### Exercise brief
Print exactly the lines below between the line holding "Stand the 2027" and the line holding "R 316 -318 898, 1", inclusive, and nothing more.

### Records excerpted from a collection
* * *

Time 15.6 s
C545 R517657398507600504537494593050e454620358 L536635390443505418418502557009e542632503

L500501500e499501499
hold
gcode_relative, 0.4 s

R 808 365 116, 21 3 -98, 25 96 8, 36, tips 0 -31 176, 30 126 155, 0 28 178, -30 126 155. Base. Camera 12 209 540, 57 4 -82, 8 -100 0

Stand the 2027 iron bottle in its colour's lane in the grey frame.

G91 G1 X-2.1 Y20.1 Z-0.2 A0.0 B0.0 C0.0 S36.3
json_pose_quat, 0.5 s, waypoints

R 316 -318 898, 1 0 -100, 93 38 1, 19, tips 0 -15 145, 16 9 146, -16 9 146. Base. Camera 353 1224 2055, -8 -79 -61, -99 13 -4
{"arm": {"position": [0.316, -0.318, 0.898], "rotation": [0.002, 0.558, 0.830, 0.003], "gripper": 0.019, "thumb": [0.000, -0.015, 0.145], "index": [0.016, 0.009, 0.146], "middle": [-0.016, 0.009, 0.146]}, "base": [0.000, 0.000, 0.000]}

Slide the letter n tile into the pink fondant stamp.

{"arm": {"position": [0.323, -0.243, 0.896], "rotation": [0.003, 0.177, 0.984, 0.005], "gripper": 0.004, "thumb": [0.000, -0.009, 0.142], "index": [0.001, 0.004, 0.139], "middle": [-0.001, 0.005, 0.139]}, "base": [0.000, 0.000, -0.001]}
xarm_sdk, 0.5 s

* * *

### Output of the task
Stand the 2027 iron bottle in its colour's lane in the grey frame.

G91 G1 X-2.1 Y20.1 Z-0.2 A0.0 B0.0 C0.0 S36.3
json_pose_quat, 0.5 s, waypoints

R 316 -318 898, 1 0 -100, 93 38 1, 19, tips 0 -15 145, 16 9 146, -16 9 146. Base. Camera 353 1224 2055, -8 -79 -61, -99 13 -4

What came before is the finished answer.